Hinting that he would not use nuclear weapons, Russian President Vladimir Putin admitted Wednesday that the conflict in Ukraine is "long-term."

"We have not become crazy, we know what nuclear weapons are,"Putin said during a televised meeting with the Russian Council for civil society and Human Rights, which is close to the Kremlin.

Responding to a speaker, Putin said today that "new territories have appeared", and this is "an important result for Russia". "The sea of Azov has become an internal sea, and this is a serious matter," he added, referring to the sea bordering Russia and southeastern Ukraine, which is now completely controlled by Moscow

The Kremlin has long denied that its offensive against Ukraine is aimed at seizing new territories, emphasizing that it wants to defend the Russian-speaking population and end the alliance between Kiev and the West, which Russia sees as a threat to it.

The Russian president said: "We consider weapons of mass destruction, nuclear weapons, as a means of Defense. Resorting to it is based on what we call 'retaliatory response': if we are hit, we strike back,"he said. But he revealed that "the threat of a nuclear war is increasing", given the confrontation between Russia and the West over Ukraine, blaming the Americans and Europeans for this.

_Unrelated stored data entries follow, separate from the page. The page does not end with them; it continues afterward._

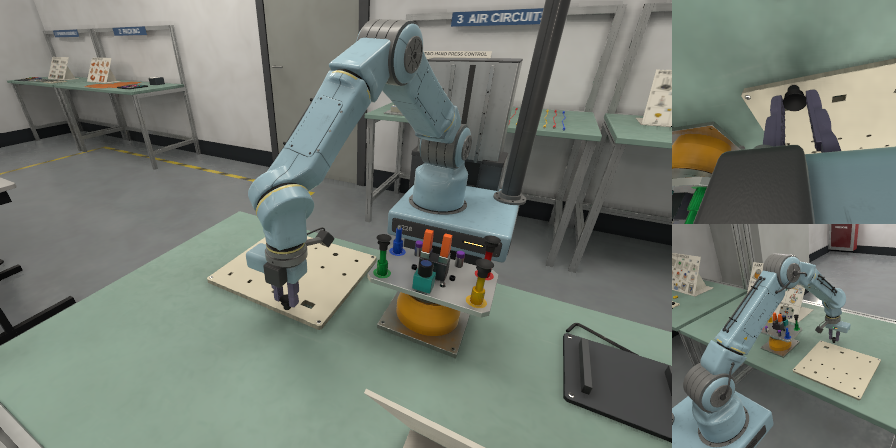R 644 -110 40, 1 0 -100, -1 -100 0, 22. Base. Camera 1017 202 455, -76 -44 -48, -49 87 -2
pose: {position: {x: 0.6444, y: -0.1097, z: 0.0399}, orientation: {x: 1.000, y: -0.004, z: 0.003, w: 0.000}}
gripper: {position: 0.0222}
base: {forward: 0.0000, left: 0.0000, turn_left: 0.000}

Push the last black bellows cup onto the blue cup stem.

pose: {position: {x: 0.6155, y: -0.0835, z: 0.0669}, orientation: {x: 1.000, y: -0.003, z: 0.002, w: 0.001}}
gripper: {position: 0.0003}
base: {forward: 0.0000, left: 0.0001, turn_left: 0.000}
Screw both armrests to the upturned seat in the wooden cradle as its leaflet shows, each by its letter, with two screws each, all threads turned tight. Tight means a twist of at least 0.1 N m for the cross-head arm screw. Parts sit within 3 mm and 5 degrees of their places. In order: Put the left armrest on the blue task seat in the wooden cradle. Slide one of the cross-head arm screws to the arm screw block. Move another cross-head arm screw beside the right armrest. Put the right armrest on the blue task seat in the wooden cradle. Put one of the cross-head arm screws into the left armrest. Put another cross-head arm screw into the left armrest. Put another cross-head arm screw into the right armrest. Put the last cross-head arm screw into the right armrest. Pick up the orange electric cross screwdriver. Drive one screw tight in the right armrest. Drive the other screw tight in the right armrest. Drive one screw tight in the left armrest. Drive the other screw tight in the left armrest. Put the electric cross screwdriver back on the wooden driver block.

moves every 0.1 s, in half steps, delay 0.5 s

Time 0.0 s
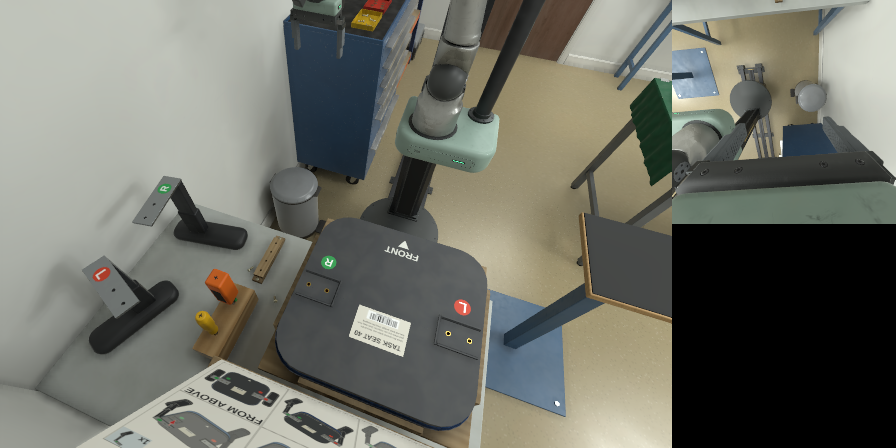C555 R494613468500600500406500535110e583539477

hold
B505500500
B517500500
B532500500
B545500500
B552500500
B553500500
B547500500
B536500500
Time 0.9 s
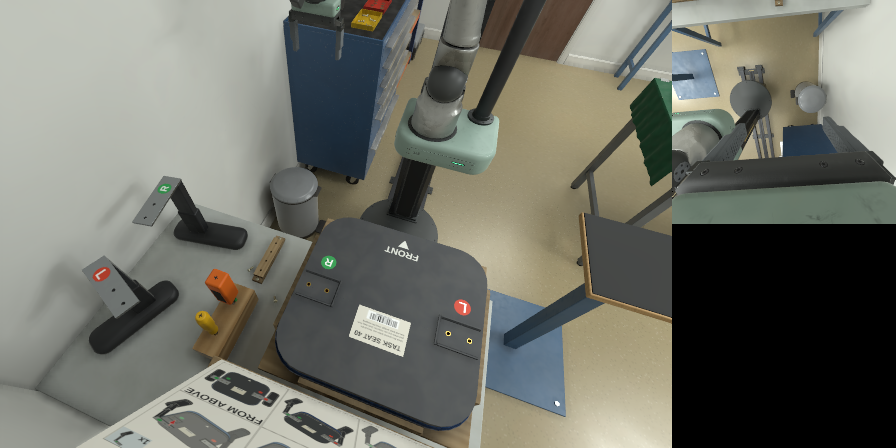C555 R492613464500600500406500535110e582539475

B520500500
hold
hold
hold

"Of the 300 thousand of our mobilized fighters, our men and defenders of the Fatherland, 150 thousand are in the area of operations," Putin explained, adding that 77 thousand are directly deployed in combat zones. Others are still in the process of training in Russia, and Putin vowed again on Wednesday that there would be no second wave of mobilization.

In turn, the United States accused Putin of "irresponsibility" after his statements about the dangers of resorting to nuclear weapons in the conflict in Ukraine.

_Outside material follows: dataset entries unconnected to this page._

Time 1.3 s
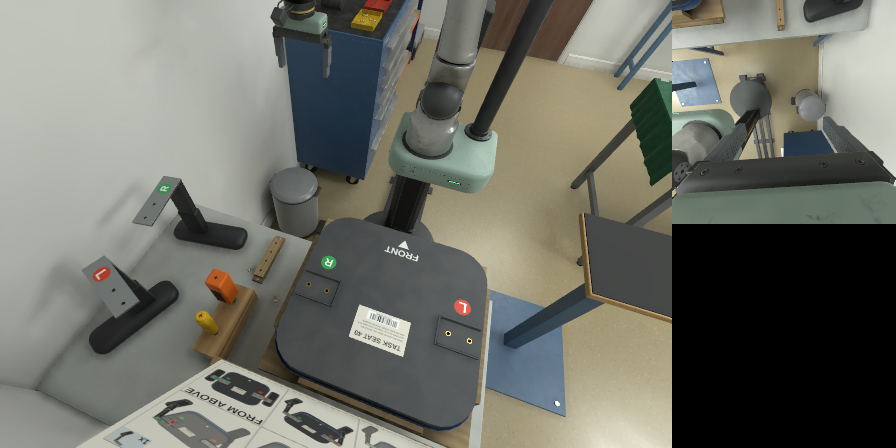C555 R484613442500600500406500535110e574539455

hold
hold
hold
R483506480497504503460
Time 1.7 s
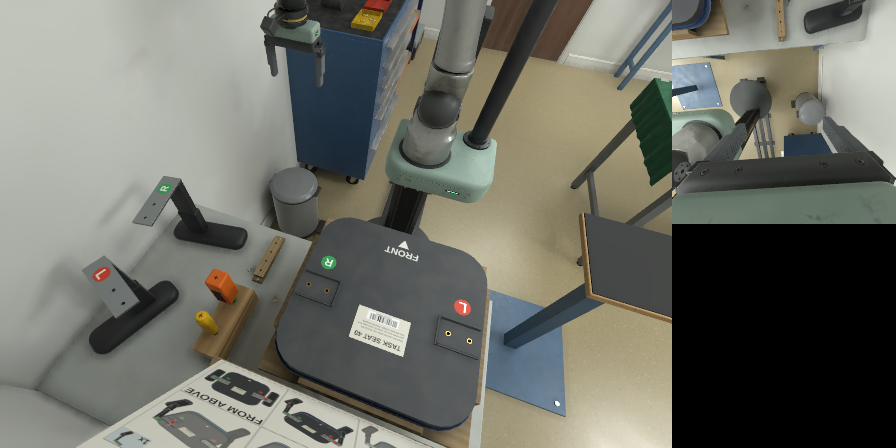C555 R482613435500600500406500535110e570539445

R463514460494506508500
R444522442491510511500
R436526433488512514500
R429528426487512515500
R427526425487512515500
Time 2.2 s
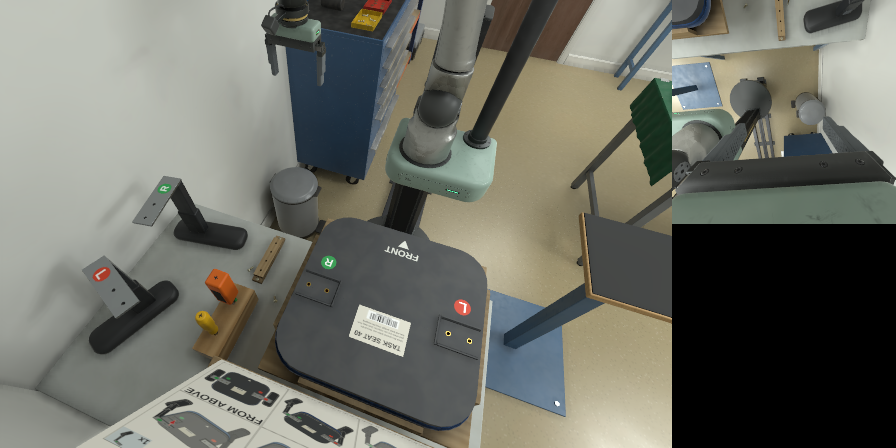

US State Department spokesman Ned Price declined to respond directly to Putin, but said that "any understatement in talking about nuclear weapons is absolutely irresponsible".

Price added that nuclear powers around the world, including China, India, the United States and Russia itself, have been clear since the Cold War that "nuclear war must never be fought and can never be won".

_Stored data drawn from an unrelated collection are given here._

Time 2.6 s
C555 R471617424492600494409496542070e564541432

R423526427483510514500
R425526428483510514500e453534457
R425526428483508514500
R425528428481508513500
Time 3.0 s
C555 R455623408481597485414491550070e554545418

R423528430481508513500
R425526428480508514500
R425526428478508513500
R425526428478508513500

"We believe that any other rhetoric, whether it is a nuclear threat or even raising the specter of using tactical nuclear weapons, is irresponsible,"he said. "It is dangerous and goes against the spirit of that statement, which has been at the heart of the nuclear non-proliferation regime since the Cold War," he said.

Neither the United States nor Russia, the two largest nuclear powers, adopt a policy of not initiating the use of nuclear weapons.

For his part, German Chancellor Olaf Scholz said in an interview published on Thursday that the risk of Moscow resorting to nuclear weapons in its invasion of Ukraine has diminished because the international community, including China, has" drawn a red line" for Moscow regarding this threat.